The individual is focused on what’s best for you as a professional and does so in a prescriptive way. Resources are sounding boards. You come to them with professional problems and roadblocks. They provide answers. It’s a transactional relationship. That said, it doesn’t mean that these relationships aren’t valuable. When you have resources in your life, they are typically experts who are busy but want to help. So, engaging with them at career inflection points allows them to provide meaningful input with maximum impact. When you engage a resource for professional help, these individuals usually share advice based on their own professional experience. They preach taking the path they chose given they know that path already leads to success (it did for them, after all). However, because this advice is prescriptive, it’s up to you to figure out how it fits into your life. Asking several resources for guidance requires analysis afterward. Once you learn about all of the potential solutions, it’s up to you to negotiate which path to choose. Here, a mentor would be helpful.

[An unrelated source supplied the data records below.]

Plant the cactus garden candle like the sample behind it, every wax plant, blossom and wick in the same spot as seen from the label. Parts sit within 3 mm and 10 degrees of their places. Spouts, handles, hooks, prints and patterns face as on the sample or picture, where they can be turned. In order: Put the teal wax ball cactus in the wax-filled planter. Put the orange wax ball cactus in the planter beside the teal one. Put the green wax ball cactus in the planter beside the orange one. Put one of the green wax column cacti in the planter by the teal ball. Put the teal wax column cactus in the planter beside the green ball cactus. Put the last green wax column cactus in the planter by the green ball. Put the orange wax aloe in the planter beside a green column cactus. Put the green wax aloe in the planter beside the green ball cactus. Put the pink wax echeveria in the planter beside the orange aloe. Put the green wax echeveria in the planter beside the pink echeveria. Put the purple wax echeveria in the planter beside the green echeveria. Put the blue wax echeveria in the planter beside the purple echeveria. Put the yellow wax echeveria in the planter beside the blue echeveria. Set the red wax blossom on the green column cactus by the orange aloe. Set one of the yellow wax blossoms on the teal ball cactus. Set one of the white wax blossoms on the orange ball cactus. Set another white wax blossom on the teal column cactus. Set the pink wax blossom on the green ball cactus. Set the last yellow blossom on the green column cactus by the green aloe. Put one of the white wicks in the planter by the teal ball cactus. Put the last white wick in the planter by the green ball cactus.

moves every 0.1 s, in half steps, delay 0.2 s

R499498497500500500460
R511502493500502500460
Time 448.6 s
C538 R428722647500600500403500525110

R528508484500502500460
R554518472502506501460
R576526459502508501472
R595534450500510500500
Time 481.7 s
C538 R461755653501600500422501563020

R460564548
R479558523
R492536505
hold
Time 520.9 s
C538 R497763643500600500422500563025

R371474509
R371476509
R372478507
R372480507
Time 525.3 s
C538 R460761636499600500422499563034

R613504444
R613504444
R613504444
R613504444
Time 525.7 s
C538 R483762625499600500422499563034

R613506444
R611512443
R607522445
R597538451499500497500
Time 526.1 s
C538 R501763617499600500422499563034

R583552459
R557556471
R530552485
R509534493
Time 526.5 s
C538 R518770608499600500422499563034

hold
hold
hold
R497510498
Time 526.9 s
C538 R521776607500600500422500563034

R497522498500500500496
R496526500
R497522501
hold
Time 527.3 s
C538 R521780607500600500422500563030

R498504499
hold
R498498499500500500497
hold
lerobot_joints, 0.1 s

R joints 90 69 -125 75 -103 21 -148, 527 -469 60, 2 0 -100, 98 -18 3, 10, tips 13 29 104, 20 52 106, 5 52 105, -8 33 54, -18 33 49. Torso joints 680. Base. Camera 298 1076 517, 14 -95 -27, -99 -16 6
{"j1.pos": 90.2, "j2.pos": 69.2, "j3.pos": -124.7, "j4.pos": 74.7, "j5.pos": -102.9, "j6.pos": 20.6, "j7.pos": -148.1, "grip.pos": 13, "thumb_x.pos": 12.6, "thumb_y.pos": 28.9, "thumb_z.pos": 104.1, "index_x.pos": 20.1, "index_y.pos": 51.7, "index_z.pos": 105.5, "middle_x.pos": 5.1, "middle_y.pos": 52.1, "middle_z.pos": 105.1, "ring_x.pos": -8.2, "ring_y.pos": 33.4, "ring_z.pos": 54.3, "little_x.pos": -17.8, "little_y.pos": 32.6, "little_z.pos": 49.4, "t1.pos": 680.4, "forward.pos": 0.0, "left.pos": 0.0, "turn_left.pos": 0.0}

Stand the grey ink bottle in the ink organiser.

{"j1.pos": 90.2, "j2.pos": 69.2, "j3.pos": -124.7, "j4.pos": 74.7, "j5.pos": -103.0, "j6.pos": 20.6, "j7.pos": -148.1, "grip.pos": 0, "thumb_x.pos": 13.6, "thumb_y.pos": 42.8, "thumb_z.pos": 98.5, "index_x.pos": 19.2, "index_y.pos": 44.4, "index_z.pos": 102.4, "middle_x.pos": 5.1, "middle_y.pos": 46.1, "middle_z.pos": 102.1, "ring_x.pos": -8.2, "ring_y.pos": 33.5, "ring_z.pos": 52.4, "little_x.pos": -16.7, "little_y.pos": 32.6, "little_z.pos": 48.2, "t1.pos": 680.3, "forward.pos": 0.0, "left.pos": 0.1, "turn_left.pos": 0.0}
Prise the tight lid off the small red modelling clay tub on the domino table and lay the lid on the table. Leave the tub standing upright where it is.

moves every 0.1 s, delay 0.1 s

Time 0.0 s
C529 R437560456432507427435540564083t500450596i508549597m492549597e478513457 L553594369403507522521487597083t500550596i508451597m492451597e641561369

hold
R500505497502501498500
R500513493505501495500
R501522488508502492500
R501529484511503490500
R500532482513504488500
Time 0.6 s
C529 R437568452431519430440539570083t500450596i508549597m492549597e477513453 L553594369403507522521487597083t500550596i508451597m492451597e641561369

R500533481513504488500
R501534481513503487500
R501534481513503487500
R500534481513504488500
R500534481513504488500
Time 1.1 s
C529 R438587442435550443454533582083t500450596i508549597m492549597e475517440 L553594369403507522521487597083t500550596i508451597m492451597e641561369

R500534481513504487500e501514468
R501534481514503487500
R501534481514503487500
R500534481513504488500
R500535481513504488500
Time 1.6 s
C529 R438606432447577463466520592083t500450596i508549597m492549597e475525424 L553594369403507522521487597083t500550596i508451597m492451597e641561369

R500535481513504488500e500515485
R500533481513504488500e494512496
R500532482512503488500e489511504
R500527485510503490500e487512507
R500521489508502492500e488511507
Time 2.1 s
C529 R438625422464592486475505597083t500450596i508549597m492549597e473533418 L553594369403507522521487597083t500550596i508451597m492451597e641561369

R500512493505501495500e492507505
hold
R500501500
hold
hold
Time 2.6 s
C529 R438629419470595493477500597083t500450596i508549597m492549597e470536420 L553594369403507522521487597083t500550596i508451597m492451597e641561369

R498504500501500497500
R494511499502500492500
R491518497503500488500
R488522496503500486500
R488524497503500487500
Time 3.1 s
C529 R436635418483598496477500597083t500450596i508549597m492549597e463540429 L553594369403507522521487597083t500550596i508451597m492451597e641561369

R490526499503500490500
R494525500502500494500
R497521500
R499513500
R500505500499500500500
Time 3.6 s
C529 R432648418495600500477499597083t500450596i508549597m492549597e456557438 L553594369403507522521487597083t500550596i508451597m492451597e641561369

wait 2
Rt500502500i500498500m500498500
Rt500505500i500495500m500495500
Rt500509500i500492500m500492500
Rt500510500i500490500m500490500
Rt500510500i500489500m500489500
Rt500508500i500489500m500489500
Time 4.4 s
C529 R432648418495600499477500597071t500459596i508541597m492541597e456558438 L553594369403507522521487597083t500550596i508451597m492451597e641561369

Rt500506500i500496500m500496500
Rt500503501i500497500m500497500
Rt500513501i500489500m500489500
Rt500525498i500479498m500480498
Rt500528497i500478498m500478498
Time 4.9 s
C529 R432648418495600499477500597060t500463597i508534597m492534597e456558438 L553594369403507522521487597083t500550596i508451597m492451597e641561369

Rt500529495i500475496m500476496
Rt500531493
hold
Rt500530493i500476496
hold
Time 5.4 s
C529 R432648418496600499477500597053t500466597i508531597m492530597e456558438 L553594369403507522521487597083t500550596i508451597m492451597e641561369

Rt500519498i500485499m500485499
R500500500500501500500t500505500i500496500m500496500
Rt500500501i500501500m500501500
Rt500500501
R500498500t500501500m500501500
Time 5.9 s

A mentor would ask additional questions to help you begin whittling down the list until you get to the best option.
The grid ignores that your mentors can change over time. A mentor you had in high school may not be the mentor you have in college or beyond. As you grow, so do your mentors.
The grid ignores how to actually find a mentor. For me, my mentors are usually previous managers who meet two criteria: I loved their management style and I’m encouraged to stay in touch with them after being on their team. Over time, as we continue to stay in touch, these ex-managers become mentors.
While mentors may have all the answers, they protect the answer as something that the person they are advising (you!) needs to figure out for him or herself. Mentors provide guidance, frameworks, and questions that narrow optionality. With increased focus, you can expect outsized professional and personal returns.